Forgiving Does Not Mean that You Will Forget
November 15th, 2006 (Forgive)
It is commonly assumed that when you forgive, your negative feelings are completely replaced by positive ones. The problem with this expectation is that it’s so categorical, that it puts forgiveness out of reach and leaves you with no alternative but to not forgive at all. When you grant “genuine forgiveness”, you make room for anger and recognize it as normal and adaptive. You don’t replace it with compassion or love and simply wipe the slate clean. This sort of magical reversal is not what happens to real people who have suffered real emotional injuries.
Even years from now, when you think about how you’ve been hurt or when something calls up the memory of your suffering, your old pain may resurface, grab hold of you, and drag you down. To expect otherwise is to deny the power of the human brain to conjure up traumatic moments and force you to re-experience them with the same clarity of detail, the same visceral intensity, as when they first occurred.
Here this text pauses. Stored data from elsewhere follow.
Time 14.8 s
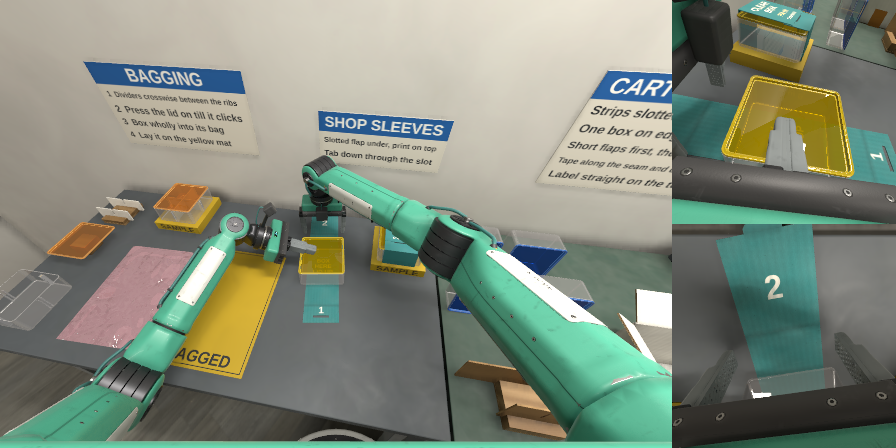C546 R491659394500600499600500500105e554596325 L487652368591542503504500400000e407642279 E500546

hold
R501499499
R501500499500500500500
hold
Even if you forgive an offender, even if you’re committed to a life of equanimity, there may be times when you experience spasms of hate and cannot separate what he did to you from who he is. You are still human, and to think your response can be divided into neat boxes is unrealistic. Accepting this will broaden your understanding of what it means to forgive and make room for negative spikes in emotion that are bound to arise.
What happens when you genuinely forgive is not that you necessarily empty yourself of all hostile feelings, but that you allow other emotions to co-exist with them - more tender or positive emotions, such as sadness and grief. Along with your anger comes a richer, more balanced, more complex reaction - encompassing both what the offender did wrong and what he did right, both the damage he inflicted on you and his efforts to make good.
A Real Life Example
However, be prepared because forgiving won’t wash away the injury; you may be left with a residue of bad feelings and an overwhelming sense of loss. This is what my good friend Sherri experienced. Although she forgave her husband, Bob, for having an affair, she continued to struggle with bitterness and sorrow. “I know he’s trying hard to make me feel valued and safe,” she assured me, “but I’ve lost the idealized image I had of him - forever. My feelings continue to oscillate between empathy and an unbearable sense of betrayal.”
Two years after Bob revealed his affair, Sherri sent me this note: “The affair still hurts very much, although the therapy helps. So does reading and the passing of time. We live with it and do the best we can, and we both love each other.” It could be said that Sherri hasn’t forgiven Bob yet because her positive feelings toward him are at times tainted with negative ones. It could also be said that she has partially forgiven him and may forgive him more over time. When you forgive, you don’t flip a switch.